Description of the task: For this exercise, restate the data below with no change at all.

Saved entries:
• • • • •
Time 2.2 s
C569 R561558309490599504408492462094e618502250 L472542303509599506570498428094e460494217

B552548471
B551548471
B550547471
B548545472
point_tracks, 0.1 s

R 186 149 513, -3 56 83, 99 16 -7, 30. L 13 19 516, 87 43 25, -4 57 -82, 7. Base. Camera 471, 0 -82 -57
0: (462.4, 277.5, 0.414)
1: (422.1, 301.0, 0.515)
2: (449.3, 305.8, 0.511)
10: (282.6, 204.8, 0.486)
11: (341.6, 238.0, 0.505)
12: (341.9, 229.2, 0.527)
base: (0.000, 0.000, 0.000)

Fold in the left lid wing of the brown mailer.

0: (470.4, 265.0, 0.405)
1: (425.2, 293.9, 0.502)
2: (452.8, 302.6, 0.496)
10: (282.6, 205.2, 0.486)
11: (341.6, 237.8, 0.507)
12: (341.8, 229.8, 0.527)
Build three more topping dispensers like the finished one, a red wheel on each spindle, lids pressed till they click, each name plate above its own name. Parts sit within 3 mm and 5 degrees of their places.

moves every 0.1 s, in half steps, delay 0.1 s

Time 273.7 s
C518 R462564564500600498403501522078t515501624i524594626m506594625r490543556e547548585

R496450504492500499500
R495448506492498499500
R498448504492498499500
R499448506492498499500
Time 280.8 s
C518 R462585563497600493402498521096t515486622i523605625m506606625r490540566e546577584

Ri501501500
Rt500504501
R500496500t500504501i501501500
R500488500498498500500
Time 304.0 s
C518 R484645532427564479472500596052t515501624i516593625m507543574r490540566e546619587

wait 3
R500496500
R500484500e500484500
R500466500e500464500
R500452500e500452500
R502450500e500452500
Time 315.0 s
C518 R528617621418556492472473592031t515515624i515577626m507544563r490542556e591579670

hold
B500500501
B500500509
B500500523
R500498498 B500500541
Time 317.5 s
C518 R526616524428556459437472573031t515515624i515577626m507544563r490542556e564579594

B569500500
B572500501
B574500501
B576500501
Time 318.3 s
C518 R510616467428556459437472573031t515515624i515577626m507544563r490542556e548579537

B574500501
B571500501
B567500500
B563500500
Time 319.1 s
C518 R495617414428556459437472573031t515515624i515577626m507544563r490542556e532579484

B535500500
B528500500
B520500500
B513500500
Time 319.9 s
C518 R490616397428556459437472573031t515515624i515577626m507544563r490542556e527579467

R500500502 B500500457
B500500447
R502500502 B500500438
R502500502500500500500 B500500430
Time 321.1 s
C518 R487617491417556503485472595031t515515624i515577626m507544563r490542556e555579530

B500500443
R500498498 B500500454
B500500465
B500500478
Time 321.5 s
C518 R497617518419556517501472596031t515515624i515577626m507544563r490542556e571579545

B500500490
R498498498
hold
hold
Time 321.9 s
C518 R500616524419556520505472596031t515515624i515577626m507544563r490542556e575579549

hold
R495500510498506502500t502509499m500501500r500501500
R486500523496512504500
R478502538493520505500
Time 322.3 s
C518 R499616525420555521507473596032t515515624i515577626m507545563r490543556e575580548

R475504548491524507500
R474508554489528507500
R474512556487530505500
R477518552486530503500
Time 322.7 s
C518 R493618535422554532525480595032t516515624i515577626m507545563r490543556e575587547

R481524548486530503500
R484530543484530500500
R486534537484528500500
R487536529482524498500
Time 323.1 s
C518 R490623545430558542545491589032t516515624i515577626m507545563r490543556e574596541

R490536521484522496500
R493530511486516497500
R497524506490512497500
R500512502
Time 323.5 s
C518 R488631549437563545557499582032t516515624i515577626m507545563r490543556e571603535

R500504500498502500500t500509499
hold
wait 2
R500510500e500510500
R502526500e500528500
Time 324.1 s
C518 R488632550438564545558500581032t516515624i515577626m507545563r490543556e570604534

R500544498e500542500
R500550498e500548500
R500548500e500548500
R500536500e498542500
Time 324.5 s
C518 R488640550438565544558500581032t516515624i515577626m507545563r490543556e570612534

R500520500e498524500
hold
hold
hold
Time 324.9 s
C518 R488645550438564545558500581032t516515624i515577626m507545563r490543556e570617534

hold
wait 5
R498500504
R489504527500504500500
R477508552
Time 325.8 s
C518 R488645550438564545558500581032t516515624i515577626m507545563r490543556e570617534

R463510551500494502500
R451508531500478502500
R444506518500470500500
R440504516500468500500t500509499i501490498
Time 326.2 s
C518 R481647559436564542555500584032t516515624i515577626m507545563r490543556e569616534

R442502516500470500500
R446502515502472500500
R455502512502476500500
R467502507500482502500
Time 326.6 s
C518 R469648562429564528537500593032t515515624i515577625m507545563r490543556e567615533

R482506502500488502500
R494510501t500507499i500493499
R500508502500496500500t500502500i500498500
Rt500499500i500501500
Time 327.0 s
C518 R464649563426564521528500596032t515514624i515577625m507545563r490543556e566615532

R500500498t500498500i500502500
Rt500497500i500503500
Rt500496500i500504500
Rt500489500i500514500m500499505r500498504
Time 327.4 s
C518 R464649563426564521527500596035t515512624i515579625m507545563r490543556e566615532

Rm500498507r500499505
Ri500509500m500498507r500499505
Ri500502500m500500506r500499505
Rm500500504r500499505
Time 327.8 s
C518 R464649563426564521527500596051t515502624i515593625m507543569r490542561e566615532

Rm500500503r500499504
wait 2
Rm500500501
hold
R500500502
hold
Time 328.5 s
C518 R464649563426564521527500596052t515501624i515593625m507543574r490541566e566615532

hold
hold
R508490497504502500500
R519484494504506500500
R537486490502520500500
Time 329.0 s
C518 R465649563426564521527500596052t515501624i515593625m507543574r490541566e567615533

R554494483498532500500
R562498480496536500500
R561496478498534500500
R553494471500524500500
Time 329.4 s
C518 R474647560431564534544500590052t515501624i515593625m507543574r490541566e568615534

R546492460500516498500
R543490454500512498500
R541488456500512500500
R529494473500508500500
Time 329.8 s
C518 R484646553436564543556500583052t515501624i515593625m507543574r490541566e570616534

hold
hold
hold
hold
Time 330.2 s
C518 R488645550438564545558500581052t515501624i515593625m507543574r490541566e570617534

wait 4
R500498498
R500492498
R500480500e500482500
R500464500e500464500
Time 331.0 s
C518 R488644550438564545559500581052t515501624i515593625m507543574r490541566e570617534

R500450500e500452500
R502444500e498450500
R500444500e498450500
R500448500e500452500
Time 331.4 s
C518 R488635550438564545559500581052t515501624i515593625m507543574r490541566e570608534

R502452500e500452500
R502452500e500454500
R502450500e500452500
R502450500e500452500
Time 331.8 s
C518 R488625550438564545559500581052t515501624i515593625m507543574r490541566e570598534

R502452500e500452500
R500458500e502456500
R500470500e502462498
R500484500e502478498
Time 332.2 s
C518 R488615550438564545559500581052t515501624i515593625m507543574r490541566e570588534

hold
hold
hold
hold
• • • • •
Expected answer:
Time 2.2 s
C569 R561558309490599504408492462094e618502250 L472542303509599506570498428094e460494217

B552548471
B551548471
B550547471
B548545472
point_tracks, 0.1 s

R 186 149 513, -3 56 83, 99 16 -7, 30. L 13 19 516, 87 43 25, -4 57 -82, 7. Base. Camera 471, 0 -82 -57
0: (462.4, 277.5, 0.414)
1: (422.1, 301.0, 0.515)
2: (449.3, 305.8, 0.511)
10: (282.6, 204.8, 0.486)
11: (341.6, 238.0, 0.505)
12: (341.9, 229.2, 0.527)
base: (0.000, 0.000, 0.000)

Fold in the left lid wing of the brown mailer.

0: (470.4, 265.0, 0.405)
1: (425.2, 293.9, 0.502)
2: (452.8, 302.6, 0.496)
10: (282.6, 205.2, 0.486)
11: (341.6, 237.8, 0.507)
12: (341.8, 229.8, 0.527)
Build three more topping dispensers like the finished one, a red wheel on each spindle, lids pressed till they click, each name plate above its own name. Parts sit within 3 mm and 5 degrees of their places.

moves every 0.1 s, in half steps, delay 0.1 s

Time 273.7 s
C518 R462564564500600498403501522078t515501624i524594626m506594625r490543556e547548585

R496450504492500499500
R495448506492498499500
R498448504492498499500
R499448506492498499500
Time 280.8 s
C518 R462585563497600493402498521096t515486622i523605625m506606625r490540566e546577584

Ri501501500
Rt500504501
R500496500t500504501i501501500
R500488500498498500500
Time 304.0 s
C518 R484645532427564479472500596052t515501624i516593625m507543574r490540566e546619587

wait 3
R500496500
R500484500e500484500
R500466500e500464500
R500452500e500452500
R502450500e500452500
Time 315.0 s
C518 R528617621418556492472473592031t515515624i515577626m507544563r490542556e591579670

hold
B500500501
B500500509
B500500523
R500498498 B500500541
Time 317.5 s
C518 R526616524428556459437472573031t515515624i515577626m507544563r490542556e564579594

B569500500
B572500501
B574500501
B576500501
Time 318.3 s
C518 R510616467428556459437472573031t515515624i515577626m507544563r490542556e548579537

B574500501
B571500501
B567500500
B563500500
Time 319.1 s
C518 R495617414428556459437472573031t515515624i515577626m507544563r490542556e532579484

B535500500
B528500500
B520500500
B513500500
Time 319.9 s
C518 R490616397428556459437472573031t515515624i515577626m507544563r490542556e527579467

R500500502 B500500457
B500500447
R502500502 B500500438
R502500502500500500500 B500500430
Time 321.1 s
C518 R487617491417556503485472595031t515515624i515577626m507544563r490542556e555579530

B500500443
R500498498 B500500454
B500500465
B500500478
Time 321.5 s
C518 R497617518419556517501472596031t515515624i515577626m507544563r490542556e571579545

B500500490
R498498498
hold
hold
Time 321.9 s
C518 R500616524419556520505472596031t515515624i515577626m507544563r490542556e575579549

hold
R495500510498506502500t502509499m500501500r500501500
R486500523496512504500
R478502538493520505500
Time 322.3 s
C518 R499616525420555521507473596032t515515624i515577626m507545563r490543556e575580548

R475504548491524507500
R474508554489528507500
R474512556487530505500
R477518552486530503500
Time 322.7 s
C518 R493618535422554532525480595032t516515624i515577626m507545563r490543556e575587547

R481524548486530503500
R484530543484530500500
R486534537484528500500
R487536529482524498500
Time 323.1 s
C518 R490623545430558542545491589032t516515624i515577626m507545563r490543556e574596541

R490536521484522496500
R493530511486516497500
R497524506490512497500
R500512502
Time 323.5 s
C518 R488631549437563545557499582032t516515624i515577626m507545563r490543556e571603535

R500504500498502500500t500509499
hold
wait 2
R500510500e500510500
R502526500e500528500
Time 324.1 s
C518 R488632550438564545558500581032t516515624i515577626m507545563r490543556e570604534

R500544498e500542500
R500550498e500548500
R500548500e500548500
R500536500e498542500
Time 324.5 s
C518 R488640550438565544558500581032t516515624i515577626m507545563r490543556e570612534

R500520500e498524500
hold
hold
hold
Time 324.9 s
C518 R488645550438564545558500581032t516515624i515577626m507545563r490543556e570617534

hold
wait 5
R498500504
R489504527500504500500
R477508552
Time 325.8 s
C518 R488645550438564545558500581032t516515624i515577626m507545563r490543556e570617534

R463510551500494502500
R451508531500478502500
R444506518500470500500
R440504516500468500500t500509499i501490498
Time 326.2 s
C518 R481647559436564542555500584032t516515624i515577626m507545563r490543556e569616534

R442502516500470500500
R446502515502472500500
R455502512502476500500
R467502507500482502500
Time 326.6 s
C518 R469648562429564528537500593032t515515624i515577625m507545563r490543556e567615533

R482506502500488502500
R494510501t500507499i500493499
R500508502500496500500t500502500i500498500
Rt500499500i500501500
Time 327.0 s
C518 R464649563426564521528500596032t515514624i515577625m507545563r490543556e566615532

R500500498t500498500i500502500
Rt500497500i500503500
Rt500496500i500504500
Rt500489500i500514500m500499505r500498504
Time 327.4 s
C518 R464649563426564521527500596035t515512624i515579625m507545563r490543556e566615532

Rm500498507r500499505
Ri500509500m500498507r500499505
Ri500502500m500500506r500499505
Rm500500504r500499505
Time 327.8 s
C518 R464649563426564521527500596051t515502624i515593625m507543569r490542561e566615532

Rm500500503r500499504
wait 2
Rm500500501
hold
R500500502
hold
Time 328.5 s
C518 R464649563426564521527500596052t515501624i515593625m507543574r490541566e566615532

hold
hold
R508490497504502500500
R519484494504506500500
R537486490502520500500
Time 329.0 s
C518 R465649563426564521527500596052t515501624i515593625m507543574r490541566e567615533

R554494483498532500500
R562498480496536500500
R561496478498534500500
R553494471500524500500
Time 329.4 s
C518 R474647560431564534544500590052t515501624i515593625m507543574r490541566e568615534

R546492460500516498500
R543490454500512498500
R541488456500512500500
R529494473500508500500
Time 329.8 s
C518 R484646553436564543556500583052t515501624i515593625m507543574r490541566e570616534

hold
hold
hold
hold
Time 330.2 s
C518 R488645550438564545558500581052t515501624i515593625m507543574r490541566e570617534

wait 4
R500498498
R500492498
R500480500e500482500
R500464500e500464500
Time 331.0 s
C518 R488644550438564545559500581052t515501624i515593625m507543574r490541566e570617534

R500450500e500452500
R502444500e498450500
R500444500e498450500
R500448500e500452500
Time 331.4 s
C518 R488635550438564545559500581052t515501624i515593625m507543574r490541566e570608534

R502452500e500452500
R502452500e500454500
R502450500e500452500
R502450500e500452500
Time 331.8 s
C518 R488625550438564545559500581052t515501624i515593625m507543574r490541566e570598534

R502452500e500452500
R500458500e502456500
R500470500e502462498
R500484500e502478498
Time 332.2 s
C518 R488615550438564545559500581052t515501624i515593625m507543574r490541566e570588534

hold
hold
hold
hold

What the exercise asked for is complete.